Bjarne introduces himself and explains the reason for his call.
‘Yes, I wondered when you would get to me,’ Gjerløw responds with a voice laden with haughty contempt. Bjarne suppresses a sudden rage and coughs into the palm of his hand instead.
‘I’m trying to find out what happened at the care home on Sunday afternoon. Do you remember when the volunteers arrived and when they left?’
‘I don’t know when the others arrived, but I got there between three and three thirty, I think. And I guess I was there until around five o’clock. I didn’t check what time it was when we left.’
Bjarne makes a note of the times.
‘You said when we left. Did you all leave the care home at the same time?’
‘Yes, I think so. I wouldn’t know if anyone stayed behind as we didn’t share the lift down. It isn’t big enough for all five of us.’
Bjarne nods and gets a flashback to Sandland and him in the narrow space, a little too close for her comfort zone, too far apart for his. The silence that follows gives way to an impatience that prompts him to ask: ‘Have you been to these singalongs before?’
‘Yes, certainly.’
‘Did anything last Sunday strike you as a little unusual?’
Gjerløw falls silent.
‘Well, I’m not really—’
‘Did anyone behave differently, a patient, a staff member or… or anyone else?’
‘Not that I recall.’
Bjarne lifts his pen from the paper while he thinks.
‘How well do you know the other volunteers?’
Gjerløw sighs again.
‘I only know Remi. I don’t know what it’s like with the rest, if they know each other.’
Bjarne nods to himself and looks down at his notepad. Depressingly few notes.
‘What made you volunteer in the first place?’ he asks.
Gjerløw doesn’t reply immediately.
‘Helping others is a good thing to do,’ he says eventually. ‘Making a positive difference to someone’s day. You ought to try it sometime.’
The words smart like an unexpected slap to the face. Bjarne is lost for an answer.
‘Was there anything else?’ Gjerløw asks. ‘I’m about to go out.’
‘No,’ Bjarne says. ‘Thanks for your help.’
* * *
Bjarne spends the next hour calling the other four names on the list from the Volunteer Service, but none of them can add a single new detail. All of them confirm that they left the care home around the same time as they normally do.
Bjarne shakes his head while he tries to sum up the case for himself. First Erna Pedersen is strangled in her own room, then her eyes are pierced with her own knitting needles; the killer proceeds to smash a picture of her son’s family, which was on the wall, and takes with him a school photo from the crime scene without anyone seeing or hearing anything.

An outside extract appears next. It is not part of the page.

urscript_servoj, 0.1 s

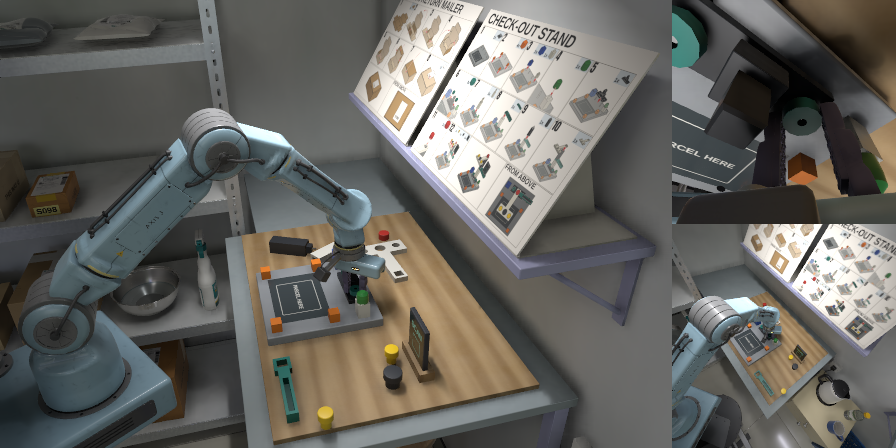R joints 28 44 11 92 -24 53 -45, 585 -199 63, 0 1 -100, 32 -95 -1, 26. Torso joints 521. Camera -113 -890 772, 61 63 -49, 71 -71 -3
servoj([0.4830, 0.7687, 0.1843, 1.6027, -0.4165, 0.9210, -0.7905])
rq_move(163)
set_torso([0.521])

The only thing he can think of that could have distracted an entire floor in a care home is the Volunteer Service’s singalong that afternoon. Someone could have stolen away from the entertainment, gone to Erna Pedersen’s room, killed her and then returned to the singalong. It need not have taken more than a couple of minutes and no one would have noticed. Pedersen wouldn’t have been capable of making very much noise and her room was quite a distance from the TV lounge where the singalong was taking place. And it’s fairly easy to hide a framed school photo. All you need is a bag or jacket with big pockets.
But what was the point of mutilating her eyes? And what about the missing picture? Was Pedersen meant to look at it before she was killed?
His train of thought is interrupted by Ella Sandland knocking on his door and popping her head round.
‘I’ve just had a call from Forensics,’ she says, sounding agitated. ‘They’ve found a fingerprint on the knitting needles that doesn’t belong to Erna Pedersen.’
Bjarne looks up at her.
‘Okay? So who does it belong to?’
A layer of grey clouds hangs across Jessheim and refuses to let in the sun, but Emilie Blomvik doesn’t even notice it when she drops off Sebastian at nursery, just in time for him to join in the trip to the Raknehaugen burial mound. Inside his Lightning McQueen bag are two packed lunches, a clear blue plastic bottle of tap water and a green apple. She sends him inside with whispered instructions to have lots of fun today because that’s exactly what she intends.